DBSCAN is very sensitive to the scale of the data, so it is recommended to normalize or standardize variables before applying the algorithm.
#install.packages("dbscan")
library(dbscan)
# Data Scaling
data_scale <- scale(df_mall[, c("Age", "Income", "Score")])
# Apply DBSCAN
modelo_db <- dbscan(data_scale, eps = 0.52, minPts = 4)
modelo_db$cluster # Cluster Labels for Each Point
## [1] 0 1 0 1 2 1 0 1 0 1 0 0 3 1 0 1 2 1 0 0 2 1 3 1 3 1 1 1 2 1 3 1 3 1 3 1 3
## [38] 1 2 1 0 1 1 1 1 1 1 1 1 1 1 1 1 1 1 1 1 1 1 1 1 1 1 1 1 1 1 1 1 1 1 1 1 1
## [75] 1 1 1 1 1 1 1 1 1 1 1 1 1 1 1 1 1 1 1 1 1 1 1 1 1 1 1 1 1 1 1 1 1 1 1 1 1
## [112] 1 1 1 1 1 1 1 1 1 1 1 0 4 1 4 1 4 0 4 5 4 1 4 6 4 5 4 6 4 0 4 1 4 6 4 1 4
## [149] 5 4 5 4 5 4 5 4 5 4 5 4 0 4 6 4 1 4 5 4 5 4 5 4 5 4 0 4 0 4 0 4 5 4 0 4 5
## [186] 4 0 4 0 4 5 0 0 4 0 0 0 0 0 0
Var1 | Freq |
---|---|
0 | 28 |
1 | 106 |
2 | 5 |
3 | 7 |
4 | 35 |
5 | 15 |
6 | 4 |
This method marks points with a cluster label of 0 as noise, which may correspond to outliers.

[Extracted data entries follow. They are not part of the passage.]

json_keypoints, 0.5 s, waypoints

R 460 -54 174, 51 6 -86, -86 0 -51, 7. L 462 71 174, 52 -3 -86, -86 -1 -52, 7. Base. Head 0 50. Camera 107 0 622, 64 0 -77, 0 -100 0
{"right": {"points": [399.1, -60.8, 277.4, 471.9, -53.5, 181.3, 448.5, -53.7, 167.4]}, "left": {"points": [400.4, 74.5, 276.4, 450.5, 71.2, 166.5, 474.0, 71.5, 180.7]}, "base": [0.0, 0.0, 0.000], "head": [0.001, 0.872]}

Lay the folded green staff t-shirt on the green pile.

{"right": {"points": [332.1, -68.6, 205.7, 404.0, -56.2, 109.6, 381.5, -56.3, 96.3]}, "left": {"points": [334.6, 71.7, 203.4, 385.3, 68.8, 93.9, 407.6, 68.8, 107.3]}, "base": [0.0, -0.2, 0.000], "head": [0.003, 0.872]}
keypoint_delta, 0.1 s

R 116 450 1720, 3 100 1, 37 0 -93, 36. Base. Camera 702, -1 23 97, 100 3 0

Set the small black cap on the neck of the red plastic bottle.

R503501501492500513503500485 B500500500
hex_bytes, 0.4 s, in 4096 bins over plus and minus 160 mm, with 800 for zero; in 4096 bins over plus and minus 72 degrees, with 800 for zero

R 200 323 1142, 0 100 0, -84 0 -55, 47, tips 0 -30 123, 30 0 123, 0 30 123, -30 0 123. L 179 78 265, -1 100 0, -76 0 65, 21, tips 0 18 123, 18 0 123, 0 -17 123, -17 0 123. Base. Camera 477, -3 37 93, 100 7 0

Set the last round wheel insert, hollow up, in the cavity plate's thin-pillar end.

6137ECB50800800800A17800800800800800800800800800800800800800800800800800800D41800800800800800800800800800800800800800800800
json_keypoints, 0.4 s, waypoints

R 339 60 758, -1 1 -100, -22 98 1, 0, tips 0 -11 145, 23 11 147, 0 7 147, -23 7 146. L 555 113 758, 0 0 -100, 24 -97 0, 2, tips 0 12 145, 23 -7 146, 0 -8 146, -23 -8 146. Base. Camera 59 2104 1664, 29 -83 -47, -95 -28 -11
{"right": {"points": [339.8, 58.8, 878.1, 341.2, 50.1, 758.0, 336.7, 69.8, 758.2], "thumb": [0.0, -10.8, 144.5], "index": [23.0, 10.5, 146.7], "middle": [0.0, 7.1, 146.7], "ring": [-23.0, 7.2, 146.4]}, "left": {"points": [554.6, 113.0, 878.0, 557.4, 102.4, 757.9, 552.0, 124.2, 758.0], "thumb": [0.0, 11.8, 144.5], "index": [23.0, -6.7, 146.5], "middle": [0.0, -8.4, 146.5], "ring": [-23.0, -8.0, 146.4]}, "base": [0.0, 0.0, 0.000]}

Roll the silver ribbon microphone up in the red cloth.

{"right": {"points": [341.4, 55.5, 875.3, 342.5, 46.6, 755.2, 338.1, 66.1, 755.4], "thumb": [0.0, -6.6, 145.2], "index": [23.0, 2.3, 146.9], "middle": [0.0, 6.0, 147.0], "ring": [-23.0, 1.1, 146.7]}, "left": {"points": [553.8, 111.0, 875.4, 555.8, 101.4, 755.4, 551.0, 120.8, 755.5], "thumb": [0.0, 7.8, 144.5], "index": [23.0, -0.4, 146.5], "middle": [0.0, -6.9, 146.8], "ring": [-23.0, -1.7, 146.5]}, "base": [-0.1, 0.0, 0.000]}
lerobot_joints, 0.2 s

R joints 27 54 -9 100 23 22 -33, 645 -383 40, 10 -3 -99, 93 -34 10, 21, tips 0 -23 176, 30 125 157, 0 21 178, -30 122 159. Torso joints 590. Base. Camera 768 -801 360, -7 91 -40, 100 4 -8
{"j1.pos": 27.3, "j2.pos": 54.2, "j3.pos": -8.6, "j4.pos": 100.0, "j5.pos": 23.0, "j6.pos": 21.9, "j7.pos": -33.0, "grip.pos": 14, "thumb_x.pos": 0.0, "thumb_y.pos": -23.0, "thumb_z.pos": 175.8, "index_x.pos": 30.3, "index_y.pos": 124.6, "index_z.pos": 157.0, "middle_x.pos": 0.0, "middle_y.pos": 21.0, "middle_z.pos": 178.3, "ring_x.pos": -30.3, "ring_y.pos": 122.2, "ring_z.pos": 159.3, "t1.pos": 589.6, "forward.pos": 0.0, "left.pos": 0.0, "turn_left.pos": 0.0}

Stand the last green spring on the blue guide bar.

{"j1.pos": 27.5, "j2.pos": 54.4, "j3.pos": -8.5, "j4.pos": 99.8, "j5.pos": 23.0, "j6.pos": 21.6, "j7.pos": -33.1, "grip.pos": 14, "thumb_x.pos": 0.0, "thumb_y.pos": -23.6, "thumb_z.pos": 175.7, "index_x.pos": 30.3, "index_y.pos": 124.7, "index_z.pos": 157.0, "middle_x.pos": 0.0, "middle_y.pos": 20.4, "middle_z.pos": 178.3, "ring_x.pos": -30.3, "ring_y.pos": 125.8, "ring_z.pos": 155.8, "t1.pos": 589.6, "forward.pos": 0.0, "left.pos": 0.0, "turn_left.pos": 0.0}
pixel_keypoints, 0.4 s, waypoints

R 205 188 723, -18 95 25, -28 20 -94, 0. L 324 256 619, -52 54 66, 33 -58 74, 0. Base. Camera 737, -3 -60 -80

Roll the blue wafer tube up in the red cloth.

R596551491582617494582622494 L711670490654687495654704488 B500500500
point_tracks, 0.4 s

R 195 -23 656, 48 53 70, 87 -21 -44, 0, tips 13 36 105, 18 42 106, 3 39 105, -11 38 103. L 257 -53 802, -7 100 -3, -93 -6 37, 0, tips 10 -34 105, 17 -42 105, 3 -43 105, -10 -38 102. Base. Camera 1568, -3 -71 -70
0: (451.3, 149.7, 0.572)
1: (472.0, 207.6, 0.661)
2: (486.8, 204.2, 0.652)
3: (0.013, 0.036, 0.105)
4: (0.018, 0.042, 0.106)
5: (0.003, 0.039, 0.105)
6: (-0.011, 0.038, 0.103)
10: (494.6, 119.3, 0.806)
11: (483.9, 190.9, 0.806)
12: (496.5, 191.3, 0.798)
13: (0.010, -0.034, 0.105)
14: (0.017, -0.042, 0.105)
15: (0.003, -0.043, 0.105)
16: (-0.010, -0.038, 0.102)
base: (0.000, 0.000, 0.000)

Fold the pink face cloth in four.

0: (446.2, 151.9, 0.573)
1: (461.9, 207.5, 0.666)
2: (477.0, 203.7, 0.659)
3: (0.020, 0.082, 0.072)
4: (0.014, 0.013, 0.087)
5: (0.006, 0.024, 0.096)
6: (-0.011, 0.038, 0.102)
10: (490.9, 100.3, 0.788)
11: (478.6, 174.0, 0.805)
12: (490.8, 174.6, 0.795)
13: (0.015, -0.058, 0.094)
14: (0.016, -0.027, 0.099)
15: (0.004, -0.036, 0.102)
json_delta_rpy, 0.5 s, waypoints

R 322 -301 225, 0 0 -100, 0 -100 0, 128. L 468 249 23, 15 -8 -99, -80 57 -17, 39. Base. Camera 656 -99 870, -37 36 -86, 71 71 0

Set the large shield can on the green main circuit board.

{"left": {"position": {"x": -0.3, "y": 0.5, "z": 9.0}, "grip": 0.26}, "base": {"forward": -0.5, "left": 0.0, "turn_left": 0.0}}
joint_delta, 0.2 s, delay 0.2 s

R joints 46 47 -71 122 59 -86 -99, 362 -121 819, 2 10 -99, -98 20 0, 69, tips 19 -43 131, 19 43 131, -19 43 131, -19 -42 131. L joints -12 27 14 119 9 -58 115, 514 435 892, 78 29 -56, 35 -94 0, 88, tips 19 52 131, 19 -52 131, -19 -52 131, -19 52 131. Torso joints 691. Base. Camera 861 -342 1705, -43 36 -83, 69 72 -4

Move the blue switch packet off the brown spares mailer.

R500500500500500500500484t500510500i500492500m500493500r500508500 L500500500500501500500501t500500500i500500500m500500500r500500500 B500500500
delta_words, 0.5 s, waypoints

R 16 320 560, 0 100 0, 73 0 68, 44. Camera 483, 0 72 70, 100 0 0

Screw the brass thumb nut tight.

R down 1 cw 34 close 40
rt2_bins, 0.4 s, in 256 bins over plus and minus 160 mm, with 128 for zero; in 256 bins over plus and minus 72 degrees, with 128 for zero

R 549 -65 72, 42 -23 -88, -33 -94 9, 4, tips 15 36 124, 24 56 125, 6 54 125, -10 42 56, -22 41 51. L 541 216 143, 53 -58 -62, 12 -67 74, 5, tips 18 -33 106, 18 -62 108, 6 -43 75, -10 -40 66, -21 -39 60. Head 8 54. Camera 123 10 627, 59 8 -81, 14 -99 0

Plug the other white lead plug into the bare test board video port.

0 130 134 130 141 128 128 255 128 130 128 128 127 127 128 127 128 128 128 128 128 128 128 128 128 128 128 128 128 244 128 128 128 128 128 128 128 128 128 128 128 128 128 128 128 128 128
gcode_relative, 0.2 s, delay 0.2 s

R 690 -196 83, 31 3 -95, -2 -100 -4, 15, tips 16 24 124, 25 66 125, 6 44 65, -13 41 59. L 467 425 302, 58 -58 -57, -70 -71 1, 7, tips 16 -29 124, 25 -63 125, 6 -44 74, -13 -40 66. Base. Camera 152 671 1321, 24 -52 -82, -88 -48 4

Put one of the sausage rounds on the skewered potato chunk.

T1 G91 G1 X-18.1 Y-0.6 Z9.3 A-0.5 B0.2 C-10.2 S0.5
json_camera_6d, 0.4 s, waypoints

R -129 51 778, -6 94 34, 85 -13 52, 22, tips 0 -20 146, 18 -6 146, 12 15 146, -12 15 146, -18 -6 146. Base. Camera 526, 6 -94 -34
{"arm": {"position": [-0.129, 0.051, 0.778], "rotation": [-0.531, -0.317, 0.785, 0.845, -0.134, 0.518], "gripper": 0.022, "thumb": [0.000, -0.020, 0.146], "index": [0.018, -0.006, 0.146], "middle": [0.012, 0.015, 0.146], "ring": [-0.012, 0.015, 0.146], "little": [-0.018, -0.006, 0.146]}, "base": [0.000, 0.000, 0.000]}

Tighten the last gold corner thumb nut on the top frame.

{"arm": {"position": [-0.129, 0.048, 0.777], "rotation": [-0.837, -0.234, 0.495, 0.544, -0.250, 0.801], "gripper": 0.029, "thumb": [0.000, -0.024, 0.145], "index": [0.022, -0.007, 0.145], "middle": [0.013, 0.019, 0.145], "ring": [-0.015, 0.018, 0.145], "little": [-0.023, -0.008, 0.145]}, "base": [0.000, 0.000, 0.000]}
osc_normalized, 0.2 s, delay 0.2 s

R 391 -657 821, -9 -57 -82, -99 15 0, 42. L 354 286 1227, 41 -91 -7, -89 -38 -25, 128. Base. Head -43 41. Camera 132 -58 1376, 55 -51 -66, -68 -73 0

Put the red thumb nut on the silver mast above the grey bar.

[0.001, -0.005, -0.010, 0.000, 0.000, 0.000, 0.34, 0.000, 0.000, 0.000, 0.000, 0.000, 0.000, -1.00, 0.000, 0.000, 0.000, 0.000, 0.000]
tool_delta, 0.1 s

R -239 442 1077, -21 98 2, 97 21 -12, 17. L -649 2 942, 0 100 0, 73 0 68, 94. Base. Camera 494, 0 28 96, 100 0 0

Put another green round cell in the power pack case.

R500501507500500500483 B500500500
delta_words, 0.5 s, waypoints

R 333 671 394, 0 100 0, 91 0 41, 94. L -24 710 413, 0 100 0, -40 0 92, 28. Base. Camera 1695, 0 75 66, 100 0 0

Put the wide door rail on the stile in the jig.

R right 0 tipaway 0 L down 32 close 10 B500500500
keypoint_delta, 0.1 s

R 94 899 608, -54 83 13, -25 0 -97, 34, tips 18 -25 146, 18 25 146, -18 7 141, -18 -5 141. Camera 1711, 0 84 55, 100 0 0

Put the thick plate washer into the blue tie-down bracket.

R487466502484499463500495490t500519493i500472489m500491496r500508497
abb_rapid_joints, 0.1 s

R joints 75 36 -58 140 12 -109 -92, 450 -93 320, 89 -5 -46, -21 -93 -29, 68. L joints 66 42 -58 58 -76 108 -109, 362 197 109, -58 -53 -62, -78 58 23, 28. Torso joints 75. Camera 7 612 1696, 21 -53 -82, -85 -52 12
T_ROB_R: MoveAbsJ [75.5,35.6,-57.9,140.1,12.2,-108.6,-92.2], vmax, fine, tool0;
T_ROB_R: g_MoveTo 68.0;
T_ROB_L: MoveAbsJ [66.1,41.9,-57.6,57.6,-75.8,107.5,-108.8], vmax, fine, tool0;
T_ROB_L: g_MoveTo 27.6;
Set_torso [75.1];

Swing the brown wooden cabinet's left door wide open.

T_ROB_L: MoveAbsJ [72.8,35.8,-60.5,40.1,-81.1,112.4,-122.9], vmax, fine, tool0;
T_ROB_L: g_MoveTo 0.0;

Using eps = 0.52 and minPts = 4, 6 clusters were identified.
This is a simple scatter plot where:
Each point represents a customer (or observation).
Colors indicate the cluster assigned by DBSCAN.
Black points (cluster 0) represent noise points, i.e., points not assigned to any cluster.
The number of clusters is determined automatically by DBSCAN.
library(factoextra)
fviz_cluster(list(data = data_scale, cluster = modelo_db$cluster),
geom = "point",
palette = "jco",
main = "DBSCAN Clustering")
Display the points as in the previous scatter plot, but include:
Density ellipses around each cluster to visualize their spread and shape.
Cluster legend to identify each cluster by color.
Optionally, cluster centroids can be displayed for reference, although DBSCAN does not explicitly define cluster centers like K-Means.